Ekran Haber'den Ozan Barış Erim'in haberine göre, İstanbul Barosu avukatlarından Kübra Karaoğulları, kış ayında kombi yakmayan komşuların dava edilebileceğini belitti. Avukat Karaoğulları, bu durumun Komşuluk Hukuku kapsamında güvenceye alındığını kaydetti.
Yaşanan durum karşısında Türk Medeni Kanunu'nun dürüstlük kuralının devreye gireceğini belirten Karaoğulları, şöyle konuştu:
"Kış aylarının gelmesi ile birlikte bireysel ısıtma sistemi olan apartmanlarda, apartman sakinleri arasında bir takım uyuşmazlıklar meydana gelmektedir. Bazı apartman sakinleri, komşuları tarafından ısıtmanın kullanılmakta olduğuna güvenerek, kendi ısıtma sistemlerini açmamaktadır. Böylece komşuları tarafından ısıtma giderlerinin artmasına sebebiyet vermektedirler. Bu durumda zarara uğradığını düşünen apartman sakinleri, bunu pek tabi ikili ilişkilerle veya apartman yönetimi vasıtasıyla çözmeye çalışmaktadır. Ancak bu çabayla çözülememesi halinde zarara uğrayan kişiye, kanun açıkça bir takım haklar sağlamıştır. Bunun temel dayanağı öncelikli olarak Türk Medeni Kanunu’nda dürüstlük kuralıdır. Zira kişiler haklarını kullanırken, doğruluk ve dürüstlük kurallarına uymakla mükelleftir. Dürüstlük kuralının, Komşuluk Hukuku kapsamında özel görünümü ise 634 sayılı Kat Mülkiyeti Kanunu’nun 18. maddesinde 'Kat malikleri, gerek bağımsız bölümlerini, gerek eklentileri ve ortak yerleri kullanırken doğruluk kaidelerine uymak, özellikle birbirini rahatsız etmemek, birbirinin haklarını çiğnememek ve yönetim planı hükümlerine uymakla, karşılıklı olarak yükümlüdürler' ibaresi ile hüküm altına alınmıştır."

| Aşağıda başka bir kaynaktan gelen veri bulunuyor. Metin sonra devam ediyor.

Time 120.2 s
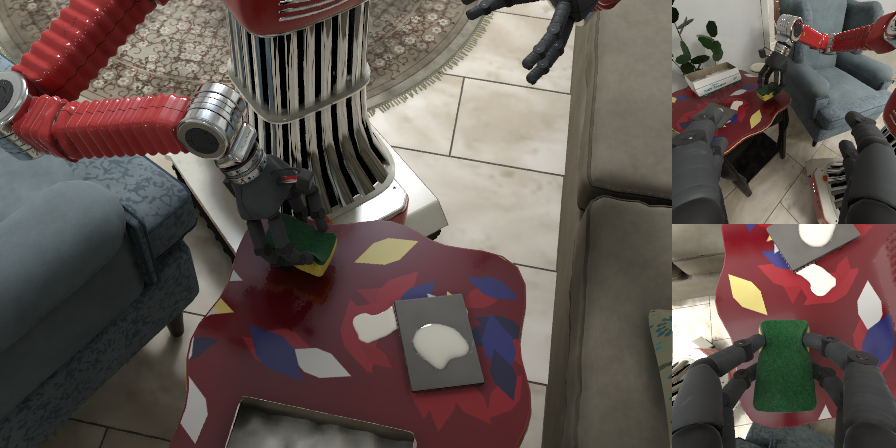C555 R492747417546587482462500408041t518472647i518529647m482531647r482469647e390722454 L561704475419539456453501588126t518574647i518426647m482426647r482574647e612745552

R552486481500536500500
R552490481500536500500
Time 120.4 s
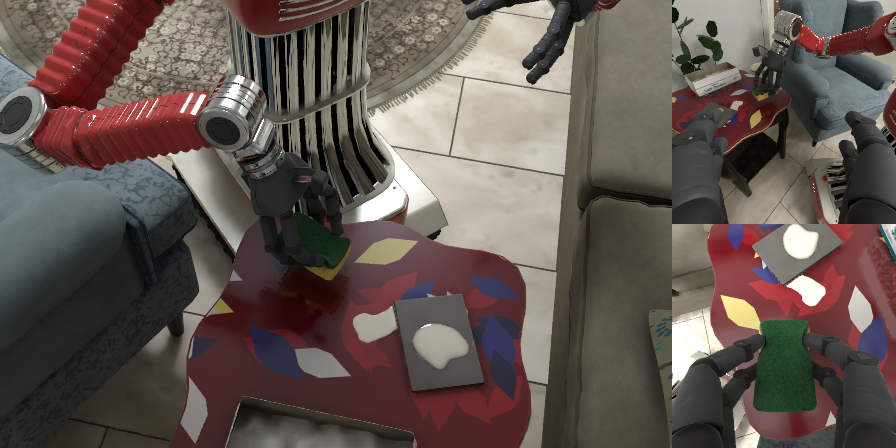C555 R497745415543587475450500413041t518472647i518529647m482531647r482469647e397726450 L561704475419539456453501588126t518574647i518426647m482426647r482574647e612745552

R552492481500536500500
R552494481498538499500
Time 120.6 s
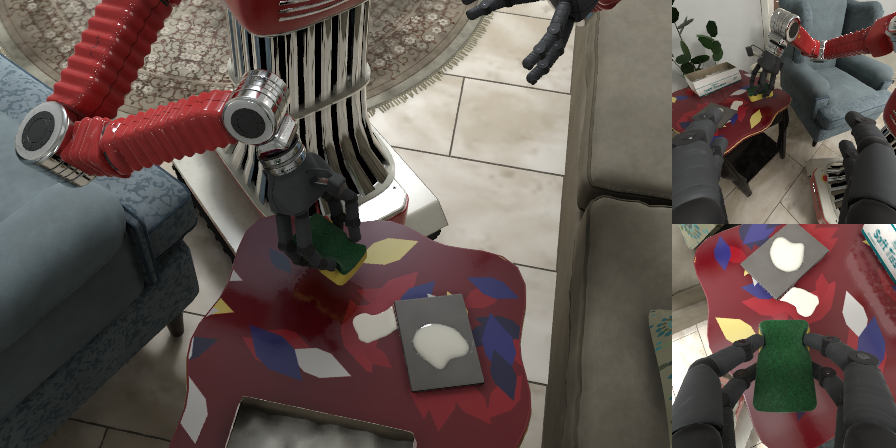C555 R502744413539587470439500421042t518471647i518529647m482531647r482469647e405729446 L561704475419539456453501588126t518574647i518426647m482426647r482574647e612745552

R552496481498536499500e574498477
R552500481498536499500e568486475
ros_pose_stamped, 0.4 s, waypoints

SULH HUKUK MAHKEMESİ'NE BAŞVURULABİLİR
Avukat Kübra Karaoğulları, bu gibi durumlarda kişilerin Sulh Hukuk Mahkemesi'ne başvuru yolunun açık olduğunu işaret ederek, "Diğer bir deyişle, bir apartman sakini, ısıtma sistemlerini kötü niyetli olarak açmayıp, komşusuna katlanma sınırlarını aşan şekilde külfet oluyor ise ilgili hüküm açıkça ihmal edilmiş olacaktır. Bu durumda ise ısıtma sistemlerini daha çok açarak, daha yüksek bedelli faturalar ödeyen ve zarara uğradığını iddia eden apartman sakini, Sulh Hukuk Mahkemesi'ne başvuru yaparak hukuka aykırı bu duruma müdahale edilmesini ve uğramış olduğu maddi zararın giderilmesini talep edebilecektir" ifadelerini kullandı.

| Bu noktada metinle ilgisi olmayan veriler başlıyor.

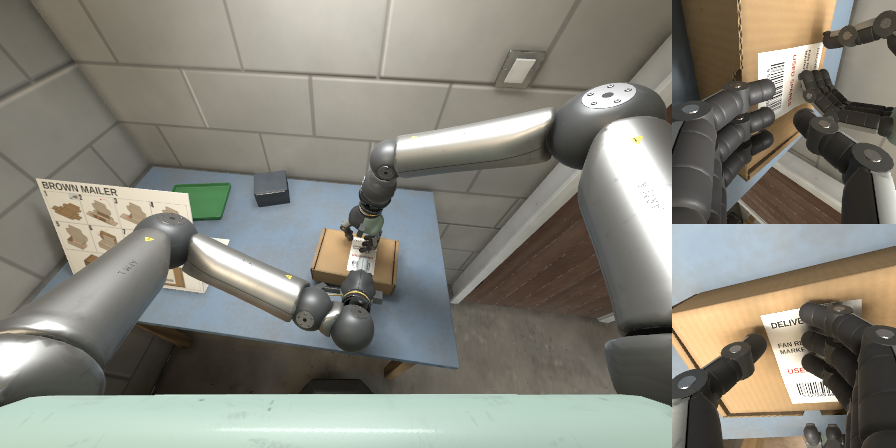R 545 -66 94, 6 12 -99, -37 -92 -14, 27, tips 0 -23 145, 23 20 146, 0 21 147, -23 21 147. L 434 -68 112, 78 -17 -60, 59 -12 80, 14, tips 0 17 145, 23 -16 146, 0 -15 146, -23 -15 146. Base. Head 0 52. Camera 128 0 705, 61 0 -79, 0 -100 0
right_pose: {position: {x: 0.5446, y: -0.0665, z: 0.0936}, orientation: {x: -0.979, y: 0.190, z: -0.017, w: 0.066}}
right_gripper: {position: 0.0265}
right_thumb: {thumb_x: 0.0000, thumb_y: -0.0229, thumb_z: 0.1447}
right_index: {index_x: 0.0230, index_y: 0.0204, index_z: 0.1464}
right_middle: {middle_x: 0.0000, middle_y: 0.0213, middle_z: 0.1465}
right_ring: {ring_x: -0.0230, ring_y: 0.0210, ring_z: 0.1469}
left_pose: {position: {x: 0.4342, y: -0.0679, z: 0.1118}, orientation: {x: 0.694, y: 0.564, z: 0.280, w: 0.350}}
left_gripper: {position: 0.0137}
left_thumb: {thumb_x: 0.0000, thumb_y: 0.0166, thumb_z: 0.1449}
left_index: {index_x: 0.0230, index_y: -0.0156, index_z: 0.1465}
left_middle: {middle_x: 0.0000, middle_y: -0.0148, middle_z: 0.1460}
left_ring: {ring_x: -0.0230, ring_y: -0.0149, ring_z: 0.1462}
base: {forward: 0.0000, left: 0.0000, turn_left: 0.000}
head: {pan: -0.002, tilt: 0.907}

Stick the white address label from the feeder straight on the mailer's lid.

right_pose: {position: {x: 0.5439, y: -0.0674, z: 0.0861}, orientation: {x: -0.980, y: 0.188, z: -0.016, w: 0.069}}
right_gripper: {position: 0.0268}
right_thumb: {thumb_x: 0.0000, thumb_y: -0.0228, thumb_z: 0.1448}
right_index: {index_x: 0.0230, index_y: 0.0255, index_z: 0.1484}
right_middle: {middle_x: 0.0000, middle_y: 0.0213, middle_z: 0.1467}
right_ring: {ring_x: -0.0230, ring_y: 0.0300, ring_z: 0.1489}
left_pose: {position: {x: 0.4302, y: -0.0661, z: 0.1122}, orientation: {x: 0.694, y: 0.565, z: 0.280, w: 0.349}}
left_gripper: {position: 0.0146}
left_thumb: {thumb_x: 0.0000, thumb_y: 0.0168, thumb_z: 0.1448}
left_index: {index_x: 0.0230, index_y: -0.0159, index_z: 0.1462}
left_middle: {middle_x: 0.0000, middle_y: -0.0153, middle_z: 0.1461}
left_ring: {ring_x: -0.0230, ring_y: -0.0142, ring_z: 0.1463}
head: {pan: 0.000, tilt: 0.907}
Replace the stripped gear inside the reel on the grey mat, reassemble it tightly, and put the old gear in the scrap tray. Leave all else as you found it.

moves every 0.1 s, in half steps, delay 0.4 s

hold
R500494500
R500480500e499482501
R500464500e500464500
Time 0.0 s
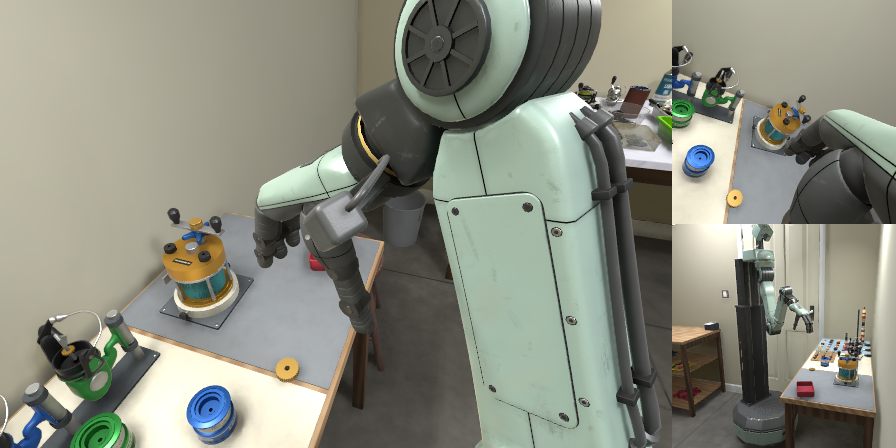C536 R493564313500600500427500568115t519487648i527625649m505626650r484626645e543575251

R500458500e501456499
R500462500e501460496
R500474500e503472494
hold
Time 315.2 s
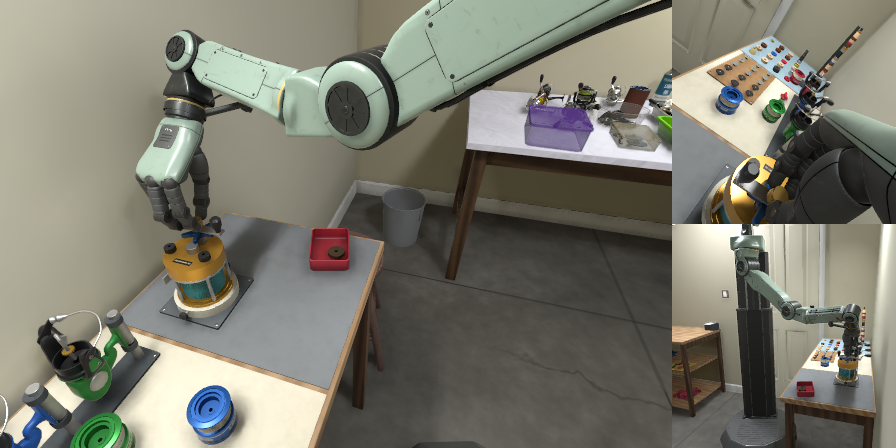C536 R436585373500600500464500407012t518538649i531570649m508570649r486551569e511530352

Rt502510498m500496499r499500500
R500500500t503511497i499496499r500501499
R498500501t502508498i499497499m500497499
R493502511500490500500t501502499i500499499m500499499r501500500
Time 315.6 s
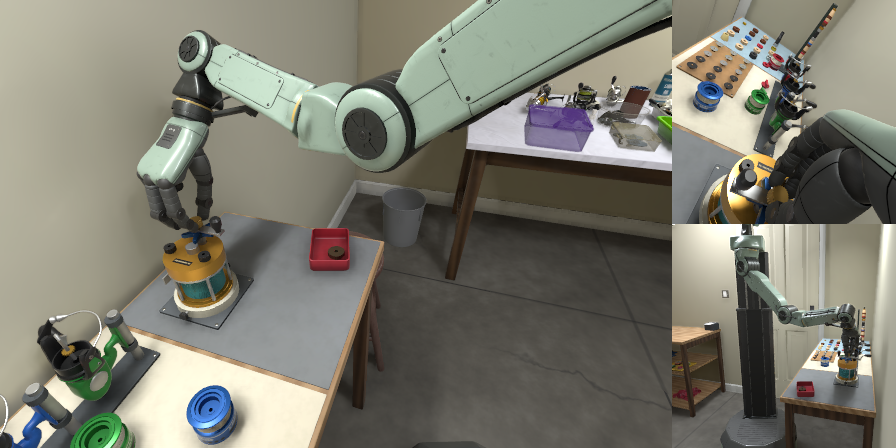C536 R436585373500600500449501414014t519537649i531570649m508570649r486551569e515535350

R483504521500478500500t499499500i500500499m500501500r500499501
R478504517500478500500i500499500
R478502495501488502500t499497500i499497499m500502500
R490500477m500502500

İL UMUMİ HIFZISSIHA KURULU KARARI VAR
Öte yandan Yargıtay'ın konu ile ilgili emsal kararları olduğunun da altını çizen Karaoğlulları, "Yargıtay da emsal kararlarında, Komşuluk Hukuku’na aykırı ve katlanma sınırını aşan eylemlerden tüm komşuların kaçınması gerektiğine kararlarında yer vermektedir. Öyle ki İl Umumi Hıfzıssıhha Kurulu kararları ile her şehir için dış ortam sıcaklığının belirli bir derecenin altına düşmesi halinde ısıtma sistemlerinin çalıştırılması gerektiğini belirtmektedir" dedi.
DAVA SONUNDA DAHA FAZLA HARCAMA YAPACAK
Ayrıca yargılama sonrası şikayet edilen kişinin ekonomik olarak daha büyük bir külfet altına gireceğine dikkat çeken Karaoğulları, şöyle konuştu:
"Yargılamalar neticesinde ise ısıtma sistemlerini gereği gibi kullanmayan apartman sakini aleyhine hükmedilecek olan yargılama gideri ve vekalet ücretleri, kişinin ödeyeceği ısıtma giderinde kat be kat daha fazla olup, ekonomik yönden onu daha fazla maddi külfet altına sokacaktır. Tüm bu hususlar neticesinde, toplu yaşam alanlarında kişilerin birbirini rahatsız etmeyecek şekilde, hak ve hükümlülüklerini kullanması elzemdir. Ancak uzlaşmacı çözümlerle uyuşmazlığın çözülememesi halinde, kişilerin bir hukuki yola başvurmadan önce, alanında uzman meslektaşlarımızdan destek alarak ilerlemesini tavsiye ederiz."